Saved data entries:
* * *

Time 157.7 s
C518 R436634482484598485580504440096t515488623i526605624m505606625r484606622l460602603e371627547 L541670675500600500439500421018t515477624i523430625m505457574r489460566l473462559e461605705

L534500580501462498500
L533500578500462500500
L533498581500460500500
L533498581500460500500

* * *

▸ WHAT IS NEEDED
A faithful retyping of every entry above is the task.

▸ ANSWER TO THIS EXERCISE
Time 157.7 s
C518 R436634482484598485580504440096t515488623i526605624m505606625r484606622l460602603e371627547 L541670675500600500439500421018t515477624i523430625m505457574r489460566l473462559e461605705

L534500580501462498500
L533500578500462500500
L533498581500460500500
L533498581500460500500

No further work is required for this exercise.